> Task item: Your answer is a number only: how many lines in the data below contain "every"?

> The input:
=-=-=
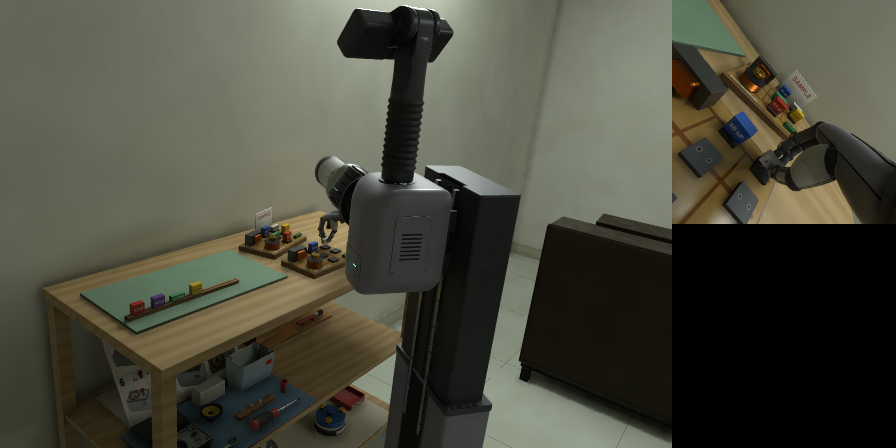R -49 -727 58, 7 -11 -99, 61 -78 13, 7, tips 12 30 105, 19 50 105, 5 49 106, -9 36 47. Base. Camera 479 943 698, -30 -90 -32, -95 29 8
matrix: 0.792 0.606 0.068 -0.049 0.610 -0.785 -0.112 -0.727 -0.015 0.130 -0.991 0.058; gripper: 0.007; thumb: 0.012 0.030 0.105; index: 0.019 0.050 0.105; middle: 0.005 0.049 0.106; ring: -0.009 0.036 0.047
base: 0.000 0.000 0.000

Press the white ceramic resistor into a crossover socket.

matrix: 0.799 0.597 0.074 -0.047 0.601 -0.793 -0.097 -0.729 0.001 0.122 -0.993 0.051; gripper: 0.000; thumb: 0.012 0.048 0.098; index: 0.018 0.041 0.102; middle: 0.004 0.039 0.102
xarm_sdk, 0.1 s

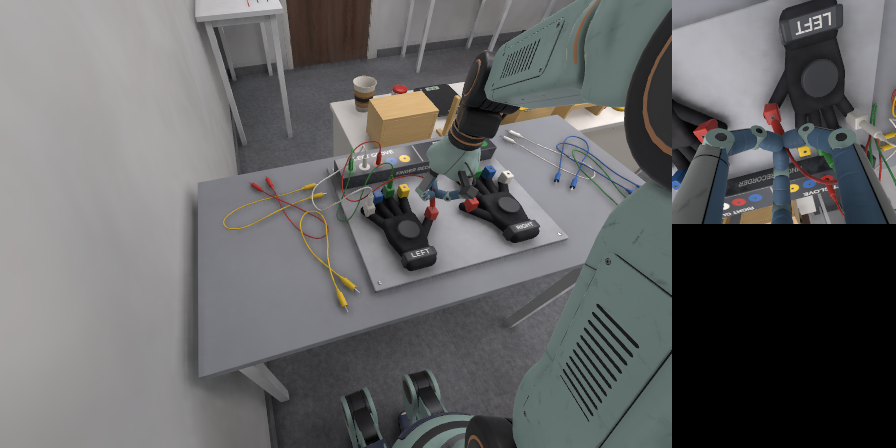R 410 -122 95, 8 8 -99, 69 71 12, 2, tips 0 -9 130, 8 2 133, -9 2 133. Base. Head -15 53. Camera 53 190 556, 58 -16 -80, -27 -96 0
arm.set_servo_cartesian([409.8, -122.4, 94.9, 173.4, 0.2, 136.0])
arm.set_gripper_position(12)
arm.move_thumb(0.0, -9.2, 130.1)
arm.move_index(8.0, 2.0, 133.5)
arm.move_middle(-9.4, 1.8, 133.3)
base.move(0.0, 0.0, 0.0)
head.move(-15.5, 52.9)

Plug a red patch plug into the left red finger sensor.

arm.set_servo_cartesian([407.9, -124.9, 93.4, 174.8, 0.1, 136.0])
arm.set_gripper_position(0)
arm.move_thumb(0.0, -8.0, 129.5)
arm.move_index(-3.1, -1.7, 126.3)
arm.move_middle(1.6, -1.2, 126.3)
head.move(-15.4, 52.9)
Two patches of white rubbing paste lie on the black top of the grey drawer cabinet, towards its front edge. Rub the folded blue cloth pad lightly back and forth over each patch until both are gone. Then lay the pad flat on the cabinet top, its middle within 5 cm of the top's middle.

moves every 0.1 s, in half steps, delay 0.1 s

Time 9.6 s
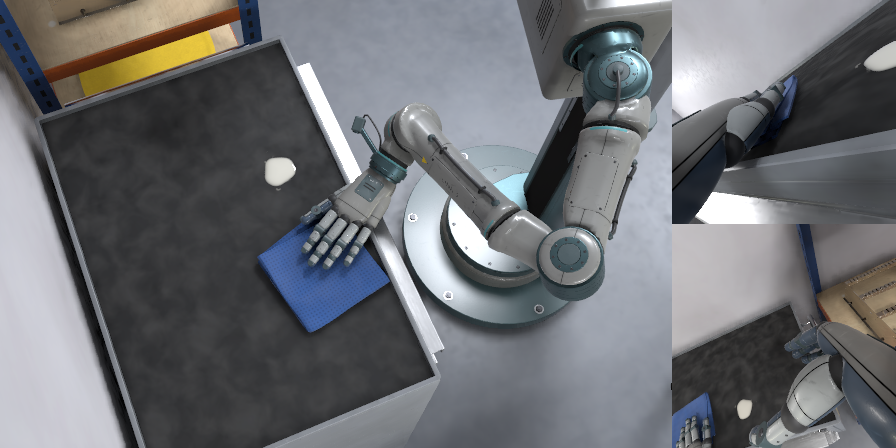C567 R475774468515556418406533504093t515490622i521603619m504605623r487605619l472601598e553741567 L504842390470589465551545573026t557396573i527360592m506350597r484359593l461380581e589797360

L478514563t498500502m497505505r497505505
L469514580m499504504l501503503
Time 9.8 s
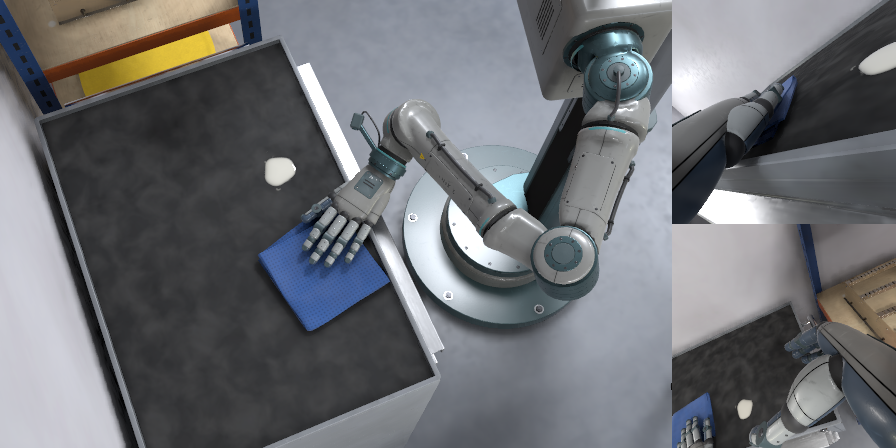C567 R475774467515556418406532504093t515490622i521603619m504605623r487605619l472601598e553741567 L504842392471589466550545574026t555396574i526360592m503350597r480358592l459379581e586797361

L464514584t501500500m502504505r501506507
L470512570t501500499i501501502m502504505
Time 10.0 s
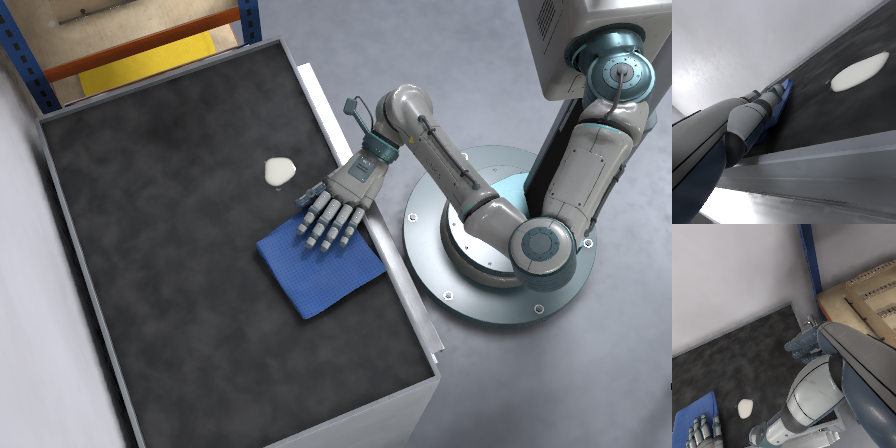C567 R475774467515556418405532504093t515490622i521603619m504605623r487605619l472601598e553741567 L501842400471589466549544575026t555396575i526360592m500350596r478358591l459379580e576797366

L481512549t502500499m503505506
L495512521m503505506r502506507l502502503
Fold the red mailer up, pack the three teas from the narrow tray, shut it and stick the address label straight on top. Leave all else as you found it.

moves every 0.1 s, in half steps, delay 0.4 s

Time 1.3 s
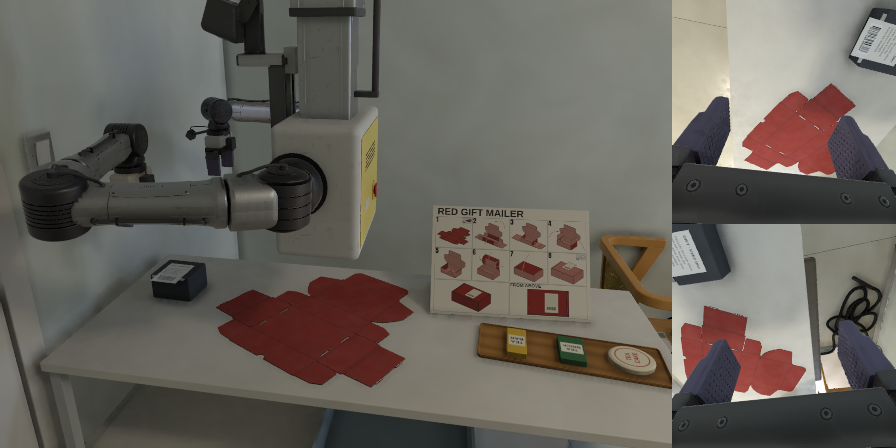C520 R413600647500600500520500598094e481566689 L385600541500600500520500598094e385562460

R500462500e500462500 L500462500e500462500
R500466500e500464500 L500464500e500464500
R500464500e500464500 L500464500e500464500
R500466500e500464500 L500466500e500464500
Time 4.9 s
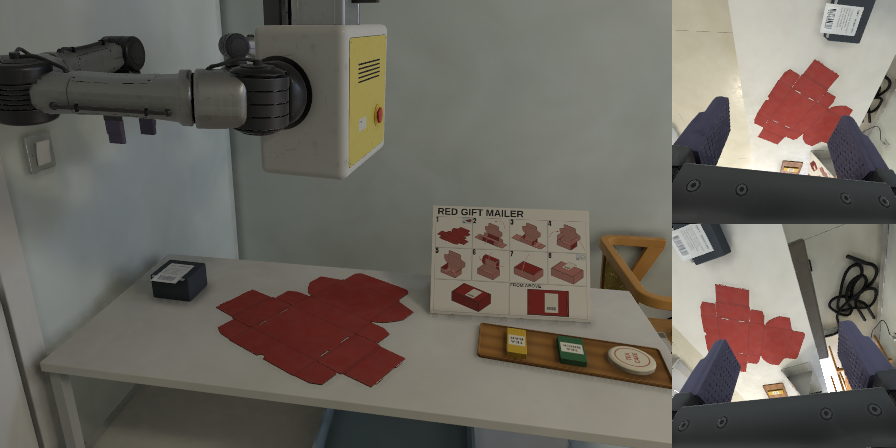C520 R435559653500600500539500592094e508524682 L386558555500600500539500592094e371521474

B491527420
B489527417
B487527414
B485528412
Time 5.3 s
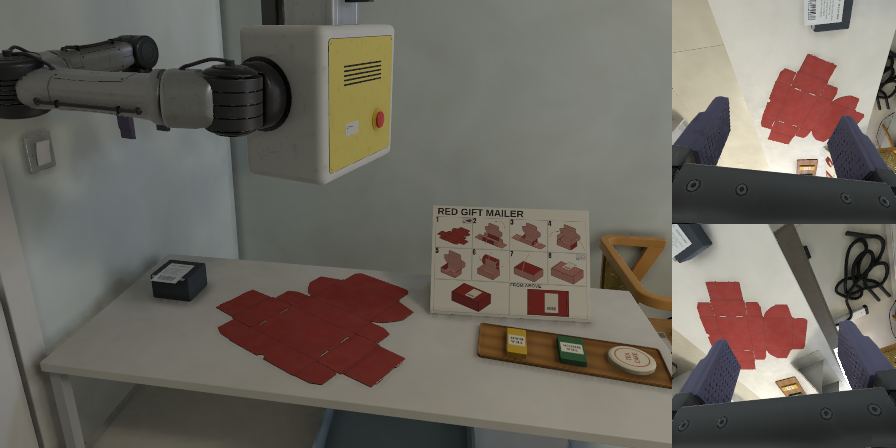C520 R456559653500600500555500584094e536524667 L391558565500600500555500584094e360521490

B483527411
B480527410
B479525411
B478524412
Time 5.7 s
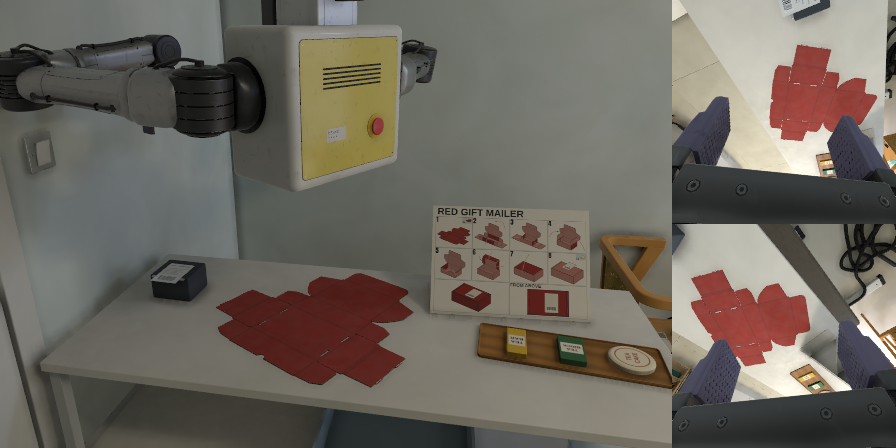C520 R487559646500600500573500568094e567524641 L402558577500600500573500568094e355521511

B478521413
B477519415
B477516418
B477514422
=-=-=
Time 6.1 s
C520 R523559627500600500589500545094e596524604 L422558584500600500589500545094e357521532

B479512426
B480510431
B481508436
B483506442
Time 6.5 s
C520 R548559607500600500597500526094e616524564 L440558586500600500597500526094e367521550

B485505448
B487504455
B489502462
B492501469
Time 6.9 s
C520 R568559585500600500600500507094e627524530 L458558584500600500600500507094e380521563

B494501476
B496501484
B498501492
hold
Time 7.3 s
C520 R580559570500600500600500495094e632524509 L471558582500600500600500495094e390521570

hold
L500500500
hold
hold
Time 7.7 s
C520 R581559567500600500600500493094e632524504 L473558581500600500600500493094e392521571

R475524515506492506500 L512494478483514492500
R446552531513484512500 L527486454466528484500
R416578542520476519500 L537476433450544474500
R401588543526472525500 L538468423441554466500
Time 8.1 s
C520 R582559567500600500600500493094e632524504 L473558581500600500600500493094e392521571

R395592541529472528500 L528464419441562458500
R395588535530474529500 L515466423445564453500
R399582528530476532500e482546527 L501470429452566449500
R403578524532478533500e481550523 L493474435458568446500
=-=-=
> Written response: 2